Wie die Verjährung auch, so dienen Ausschlussfristen der Rechtssicherheit und dem Rechtsfrieden im Vertragsverhältnis
Der Arbeitgeber soll damit binnen einer angemessenen Frist wissen können, welche Ansprüche der Arbeitnehmer noch gegen ihn geltend machen könnte. Nach Ablauf der Ausschlussfrist soll er sicher sein, dass keine Ansprüche mehr gegen ihn erhoben werden können. Das ist in jedem Fall bitter, deshalb ist Obacht geboten. Deshalb muss jeder Beschäftigte seinen Arbeitsvertrag und die Nebenbestimmungen komplett kennen.
In vielen Arbeitsverträgen finden sich noch veraltete Formulierungen, die grundsätzlich eine Geltendmachung in „Schriftform“ erfordern. Doch dieses Erfordernis ist mit einer Gesetzesänderung des § 309 Nr.13 BGB bereits zum 01.10.2016 ungültig geworden. Anstelle der formell immer eine Originalunterschrift erfordernden „Schriftform“ (§ 26 BGB), verlangt die nunmehr ausreichende „Textform“ (§ 126b BGB) lediglich einen Hinweis auf dessen Verfasser. Damit sind ab sofort auch Geltendmachungen per Fax oder E-Mail denkbar. Eine klare Erleichterung also.

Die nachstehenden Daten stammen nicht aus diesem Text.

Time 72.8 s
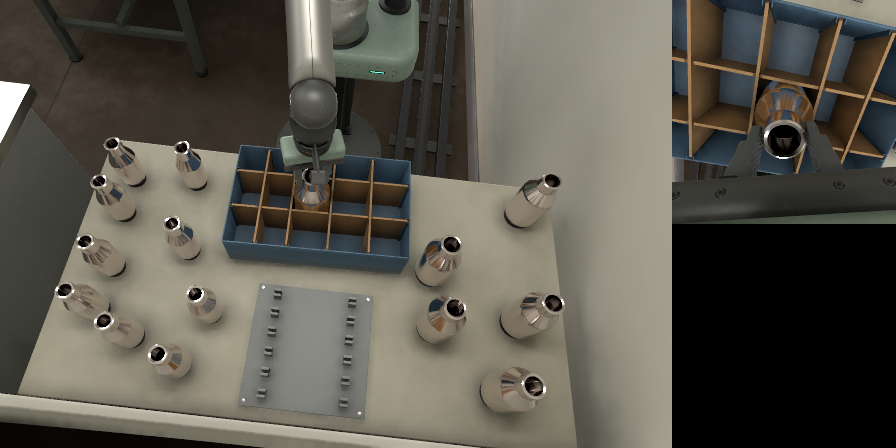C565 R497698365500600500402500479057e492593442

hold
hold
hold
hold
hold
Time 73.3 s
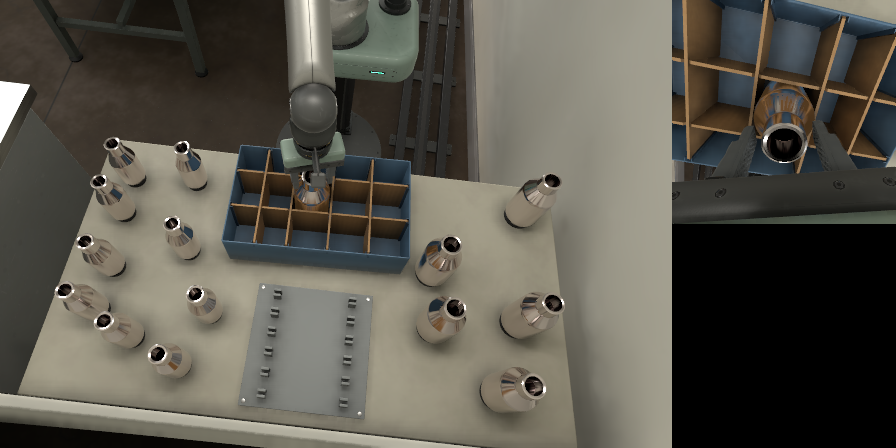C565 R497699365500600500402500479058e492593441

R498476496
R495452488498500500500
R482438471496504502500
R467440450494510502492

Werden die nunmehr falschen Hinweise auf eine „Schriftform“ in Alt-Verträgen nicht abgeändert oder mit einem entsprechenden Änderungsschreiben korrigiert, ist eine Klausel zu den Verfallsfristen komplett nichtig und damit unwirksam. An deren Stelle tritt automatisch die reguläre Verjährungsfrist von drei Jahren.
Ausschlussklauseln können eine formlose oder gerichtliche Geltendmachung erfordern, wenn sie einstufig sind
Bei den sogenannten zweistufigen Verfallsklauseln muss der Anspruch, nach erfolgloser Anmahnung, innerhalb einer bestimmten Frist auch gerichtlich geltend gemacht werden. Das Bundesarbeitsgericht hat hinsichtlich der Ausschlussfristen entschieden, dass diese mindestens drei Monate betragen müssen. Alles was darunter festgesetzt wird, ist unwirksam und wird durch die Laufzeit der gesetzlichen Verjährungsfrist ersetzt. Diese beträgt drei Jahre.
Der Beginn einer Ausschlussfrist bemisst sich immer an der Fälligkeit der Ansprüche. Erteilt der Arbeitgeber allerdings eine Lohnabrechnung, so erkennt er damit die Forderung formal an. Auf eine Ausschlussfrist kann er sich hiernach nicht mehr berufen. Dann beginnt vielmehr der Lauf der deutlich längeren Verjährungsfrist.